An asteroid large enough to destroy a major U.S. city is expected to whiz past the Earth the day after Valentine's Day, coming closer to hitting the planet than any object of its size before, experts say. Of course, they're not counting those that have actually slammed into Earth.
Known as 2012 DA14, the asteroid has a 148-foot diameter and the mass equivalent of a cruise ship, the
Christian Science Monitor reports.
Though it is not the largest asteroid that scientists have ever seen, the 2012 DA14's size is similar to another asteroid that exploded over Siberia in 1908 and flattened 80 million trees.
When it is closest to the Earth on Feb. 15, the asteroid will be about 17,000 miles from the Earth's surface, which is 5,000 miles below the altitude that most major weather and communications satellites operate.
While the asteroid will approach the Earth, astronomers have adamantly declared that there is no chance it will strike the planet.
"Its orbit is very well-known.
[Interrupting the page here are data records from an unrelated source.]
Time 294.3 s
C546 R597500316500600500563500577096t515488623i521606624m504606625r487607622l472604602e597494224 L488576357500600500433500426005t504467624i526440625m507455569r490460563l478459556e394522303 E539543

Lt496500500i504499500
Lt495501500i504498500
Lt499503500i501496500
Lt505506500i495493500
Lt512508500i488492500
We know exactly where it's going to go, and it cannot hit the Earth," Don Yeomans, a NASA specialist for near-Earth objects, told CNN.
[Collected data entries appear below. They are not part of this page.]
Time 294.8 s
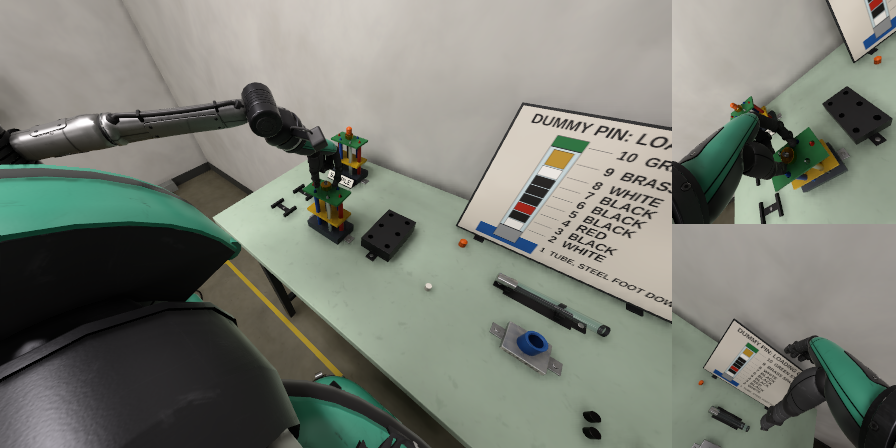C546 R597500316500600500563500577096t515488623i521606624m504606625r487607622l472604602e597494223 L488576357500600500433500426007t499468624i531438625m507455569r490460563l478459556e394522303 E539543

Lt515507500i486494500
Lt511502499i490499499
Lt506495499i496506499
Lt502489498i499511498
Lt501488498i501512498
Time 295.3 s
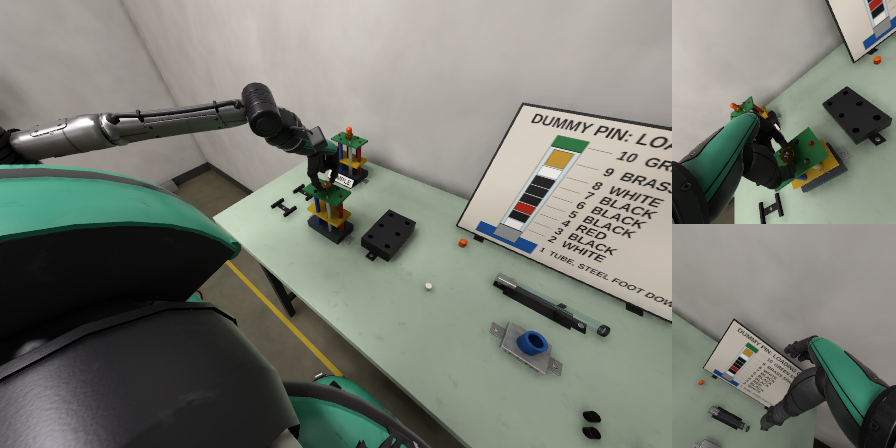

Paul Chodas and Don Yeomans, astronomers at NASA's Jet Propulsion Laboratory, said that on average asteroids of this size come this close to Earth once every 40 or so years and collide with the planet once every 1,200 years.
A team of amateur astronomers in Spain discovered the 2012 DA14 last February.
"These small objects can appear at any moment," Jaime Nomen, a Barcelona dental surgeon who led the team, told CNN.
Nomen said his team routinely hunts for small objects in the orbit that might not appear until weeks before they approach.
Comprised of stone rather than metal or ice, the asteroid will pass by the earth at an even closer distance in 2110, at which point there will still be a small chance the object will hit the planet, astronomers say.
This isn't the first asteroid to make headlines in recent months.
In early December, a
3-mile-wide asteroid passed the earth at a distance of approximately 4.3 million miles. If it collided with the Earth, scientists say the impact could have killed off the human race, just as scientists hypothesize a 6-mile-wide asteroid decimated dinosaurs 65 million years ago.